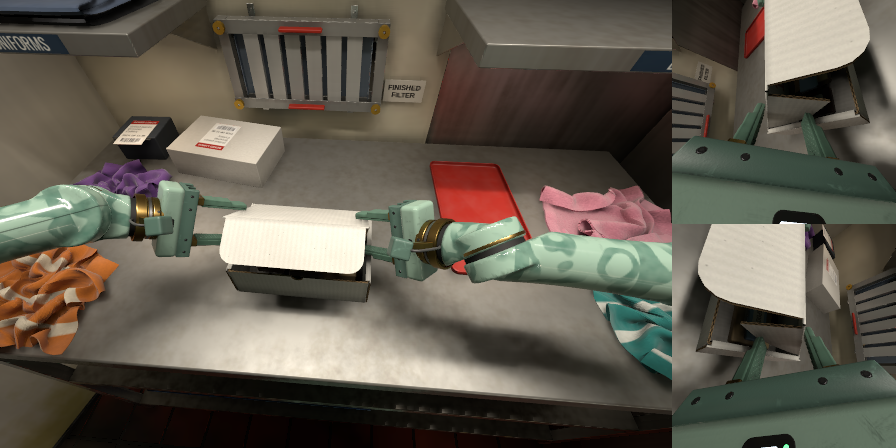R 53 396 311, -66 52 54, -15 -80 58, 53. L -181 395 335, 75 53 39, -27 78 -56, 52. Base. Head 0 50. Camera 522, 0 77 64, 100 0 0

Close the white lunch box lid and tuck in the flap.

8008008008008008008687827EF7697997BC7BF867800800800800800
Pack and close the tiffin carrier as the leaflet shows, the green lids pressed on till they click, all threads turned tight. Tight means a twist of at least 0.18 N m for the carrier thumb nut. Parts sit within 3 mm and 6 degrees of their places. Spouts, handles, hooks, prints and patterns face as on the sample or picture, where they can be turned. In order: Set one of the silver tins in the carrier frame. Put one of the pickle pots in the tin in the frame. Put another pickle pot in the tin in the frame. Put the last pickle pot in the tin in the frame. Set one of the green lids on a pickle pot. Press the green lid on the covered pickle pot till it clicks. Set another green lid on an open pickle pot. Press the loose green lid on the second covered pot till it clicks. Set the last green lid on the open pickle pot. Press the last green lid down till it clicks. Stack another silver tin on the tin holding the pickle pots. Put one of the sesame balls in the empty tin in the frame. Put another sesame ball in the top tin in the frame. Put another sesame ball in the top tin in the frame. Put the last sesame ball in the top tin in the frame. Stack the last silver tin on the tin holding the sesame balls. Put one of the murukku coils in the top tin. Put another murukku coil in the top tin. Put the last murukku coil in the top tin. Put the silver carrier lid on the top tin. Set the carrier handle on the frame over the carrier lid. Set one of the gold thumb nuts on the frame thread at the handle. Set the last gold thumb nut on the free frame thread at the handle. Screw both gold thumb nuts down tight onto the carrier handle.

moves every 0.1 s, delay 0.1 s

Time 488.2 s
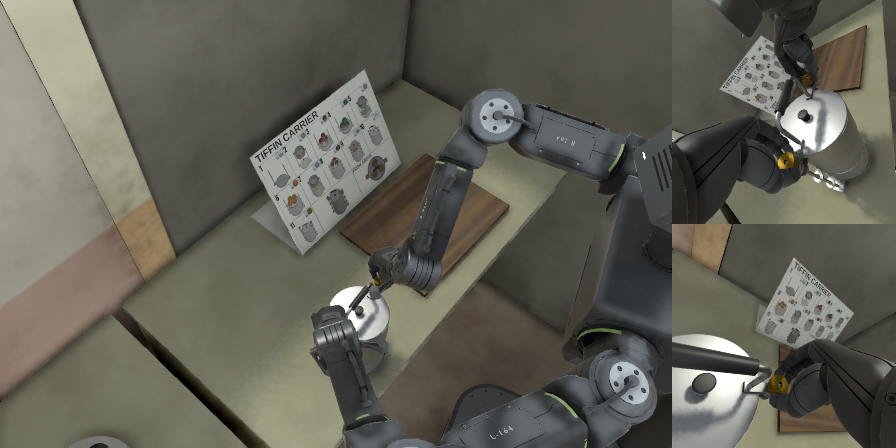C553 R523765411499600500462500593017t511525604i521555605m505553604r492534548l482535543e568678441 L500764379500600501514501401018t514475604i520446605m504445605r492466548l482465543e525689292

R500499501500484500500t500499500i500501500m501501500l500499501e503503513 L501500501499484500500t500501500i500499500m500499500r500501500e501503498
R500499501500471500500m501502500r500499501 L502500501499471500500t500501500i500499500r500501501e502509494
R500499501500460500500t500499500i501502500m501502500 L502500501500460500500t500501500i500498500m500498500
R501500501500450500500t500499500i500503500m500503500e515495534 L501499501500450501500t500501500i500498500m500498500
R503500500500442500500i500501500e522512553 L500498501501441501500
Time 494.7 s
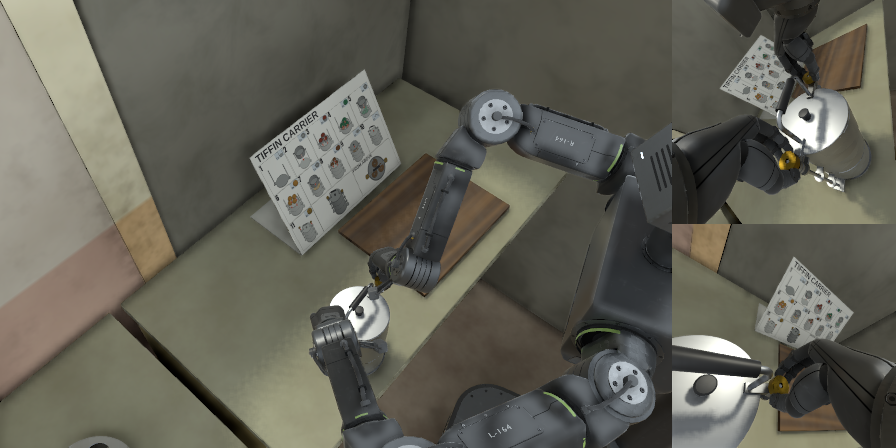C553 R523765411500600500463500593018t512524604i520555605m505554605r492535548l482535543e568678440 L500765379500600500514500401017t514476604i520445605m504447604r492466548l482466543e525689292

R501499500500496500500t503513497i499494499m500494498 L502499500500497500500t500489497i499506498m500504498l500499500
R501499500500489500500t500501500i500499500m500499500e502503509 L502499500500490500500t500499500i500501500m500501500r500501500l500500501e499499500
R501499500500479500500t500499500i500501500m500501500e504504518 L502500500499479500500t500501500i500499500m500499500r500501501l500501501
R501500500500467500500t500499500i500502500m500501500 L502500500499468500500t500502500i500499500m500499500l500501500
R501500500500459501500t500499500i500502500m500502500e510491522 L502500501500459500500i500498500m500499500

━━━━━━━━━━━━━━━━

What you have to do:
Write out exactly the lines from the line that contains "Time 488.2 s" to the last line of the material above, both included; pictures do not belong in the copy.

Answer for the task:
Time 488.2 s
C553 R523765411499600500462500593017t511525604i521555605m505553604r492534548l482535543e568678441 L500764379500600501514501401018t514475604i520446605m504445605r492466548l482465543e525689292

R500499501500484500500t500499500i500501500m501501500l500499501e503503513 L501500501499484500500t500501500i500499500m500499500r500501500e501503498
R500499501500471500500m501502500r500499501 L502500501499471500500t500501500i500499500r500501501e502509494
R500499501500460500500t500499500i501502500m501502500 L502500501500460500500t500501500i500498500m500498500
R501500501500450500500t500499500i500503500m500503500e515495534 L501499501500450501500t500501500i500498500m500498500
R503500500500442500500i500501500e522512553 L500498501501441501500
Time 494.7 s
C553 R523765411500600500463500593018t512524604i520555605m505554605r492535548l482535543e568678440 L500765379500600500514500401017t514476604i520445605m504447604r492466548l482466543e525689292

R501499500500496500500t503513497i499494499m500494498 L502499500500497500500t500489497i499506498m500504498l500499500
R501499500500489500500t500501500i500499500m500499500e502503509 L502499500500490500500t500499500i500501500m500501500r500501500l500500501e499499500
R501499500500479500500t500499500i500501500m500501500e504504518 L502500500499479500500t500501500i500499500m500499500r500501501l500501501
R501500500500467500500t500499500i500502500m500501500 L502500500499468500500t500502500i500499500m500499500l500501500
R501500500500459501500t500499500i500502500m500502500e510491522 L502500501500459500500i500498500m500499500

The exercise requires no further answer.